Comment by Lindsay on March 27, 2011 at 6:50pm
HAhaha Cosmic love right back at ya!!!! =D
mid 40's can't be that bad! you are only as old as you let yourself feel. Go g- karting! always bring the kid out in me =p
Comment by ken totman on March 27, 2011 at 10:39pm
Hi Lindsay! Sorry to read about your losses. My heart goes out to you. The second time I lost my hair it was like that. It fell out in like a week. I had to pull handfulls of hair off the drain so the tub would drain. But that's probably not what you want to hear.
Would it help at all if someone told you you're beautiful? cuz you are.
As far as super powers go...yeah, I'd like to be able to fly, too, but I also think it woul be cool to breathe under water and swim super fast - like Aquaman. And - being in my mid 40's - I also have to agree with Squonk's wish. Or maybe being able to snap one's fingers and be happy. I've wished for that one a million times too. Perhaps it won't work on me but it will on you. Let's try it. There, I just snapped my fingers and wished for you to be happy. Did it work? Hope so.

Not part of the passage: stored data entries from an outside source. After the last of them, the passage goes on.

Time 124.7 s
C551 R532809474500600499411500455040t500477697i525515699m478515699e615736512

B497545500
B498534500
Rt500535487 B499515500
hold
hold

Comment by Michelle on March 28, 2011 at 9:31am
A friend of mine had this quote on facebook the other day...."Courage doesn't always roar. Sometimes courage is the little voice at the end of the day that says I'll try again tomorrow." Mary Anne Radmacher.

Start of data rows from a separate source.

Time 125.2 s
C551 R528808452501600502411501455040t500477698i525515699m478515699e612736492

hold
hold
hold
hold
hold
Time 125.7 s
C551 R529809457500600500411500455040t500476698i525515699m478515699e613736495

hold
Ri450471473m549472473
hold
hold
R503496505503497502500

Comment by Mallory Crowner on March 28, 2011 at 10:38am
I'm sorry you're going through so many things at one time. It seems like life as we know it, tends to, shoot...what's the saying? OH...when it rains, it pours. Guess it doesn't make much sense to use it in the sentence I was trying to use it in. Anyway...keep your chin up and your humor on your side. I think we all can get through anything, so long as we have our own mental support and that of those we love around us. :o) I can relate to you in all of those ways. Love the quote too. OH...and my super power, I struggle between wanting to fly and being invisible. I think if I were to become invisible though, I'd be in a permanent state of depression. I'll go with flying today! ;o)
Comment by Bald and Fabulous AKA Terri on March 28, 2011 at 11:36am
Hi Lindsey, Im so sorry to hear that things have been so rough for you and my deepest condolences to you losses. ((HUGS)) Please keep faith, faith in your strength and your humour. There was a time that I too could not see past tomorrow and spent all day crying. (My mother was ready to call the for the white coats) Everything seemed to be happening at once. But with the support of true friends and family it slowly got better. And certainly finding AW helped a great amount.
Sending hugs and positive energy your way. :-)
Comment by Lindsay on April 2, 2011 at 6:58pm
Lol you guys crack me up. Invisible shenanigans!
Seeing the future would be a good one!